A group of West Bank settlers on Saturday beat a 31-year-old Palestinian man in the southern Hebron Hills, after having tied him to a telephone pole. Left-wing activists later videoed a settler kicking Madahat Abu-Kirash, the victim, as he remained tied up and was surrounded by Israeli security forces. The soldiers subsequently removed the settler from the scene. Hebron police opened an investigation into the incident after Abu-Kirash submitted a complaint, claiming that he had been beaten all over his body.
According to the left-wing organization Ta'ayush, whose members were close to the scene of the assault and witnessed part of it, the incident began when residents of the settlement of Asael accused Abu-Kirash of setting a field alight a few hundred meters away from their homes. Abu-Kirash, a teacher, told the settlers in response that he had come to perform agricultural work on land he owns. He denied any connection to the fire. Ta'ayush members said that the Palestinian's explanation was of no avail, and the settlers proceeded to forcibly take him to the bounds of the settlement, where they tied him up and beat him.
IDF troops who were called to the area gave him medical treatment on the spot, after which a Red Crescent ambulance took him to a hospital. Abu-Kirash later returned to his home from the hospital. "When we arrived at the scene there were already lots of the army's troops.

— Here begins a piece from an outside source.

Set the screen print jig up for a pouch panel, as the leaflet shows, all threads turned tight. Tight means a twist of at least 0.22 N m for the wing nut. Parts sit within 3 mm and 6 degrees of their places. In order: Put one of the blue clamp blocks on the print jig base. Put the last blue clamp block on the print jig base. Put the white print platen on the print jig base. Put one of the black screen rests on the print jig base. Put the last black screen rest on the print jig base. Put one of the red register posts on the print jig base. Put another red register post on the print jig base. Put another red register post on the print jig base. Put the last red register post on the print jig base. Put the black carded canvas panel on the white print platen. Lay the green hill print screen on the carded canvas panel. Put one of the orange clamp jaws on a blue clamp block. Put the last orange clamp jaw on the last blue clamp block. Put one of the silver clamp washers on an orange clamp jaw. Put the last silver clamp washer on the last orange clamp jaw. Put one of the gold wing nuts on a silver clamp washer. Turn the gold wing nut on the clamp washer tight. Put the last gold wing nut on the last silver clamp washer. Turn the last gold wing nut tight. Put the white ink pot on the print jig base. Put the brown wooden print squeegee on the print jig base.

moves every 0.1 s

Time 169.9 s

I saw a settler approach him and kick him, as he was tied to the pole... [Abu-Kirash's] whole body was bound up, I saw they bandaged a head wound and he was half unconscious," said a Ta'ayush activist who was present during the incident. The chairperson of the South Hebron hills regional council, Zviki Bar-Hai told Haaretz that those responsible for starting the fire and setting the nearby fields ablaze were not from the area, rather they were either Palestinians or extreme left-wing activists.
A month ago, the Israeli human rights group B'Tselem released a video which it said showed the start of an assault on Palestinian farmers by masked, stick-wielding Israeli settlers.
Will this too be sanitized before people can see it?